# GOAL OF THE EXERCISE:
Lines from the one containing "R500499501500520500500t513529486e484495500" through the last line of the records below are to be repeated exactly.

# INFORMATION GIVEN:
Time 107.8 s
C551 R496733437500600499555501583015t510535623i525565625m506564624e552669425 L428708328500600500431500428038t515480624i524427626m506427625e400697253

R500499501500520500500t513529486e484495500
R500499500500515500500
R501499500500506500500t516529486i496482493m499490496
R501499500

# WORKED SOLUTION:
R500499501500520500500t513529486e484495500
R500499500500515500500
R501499500500506500500t516529486i496482493m499490496
R501499500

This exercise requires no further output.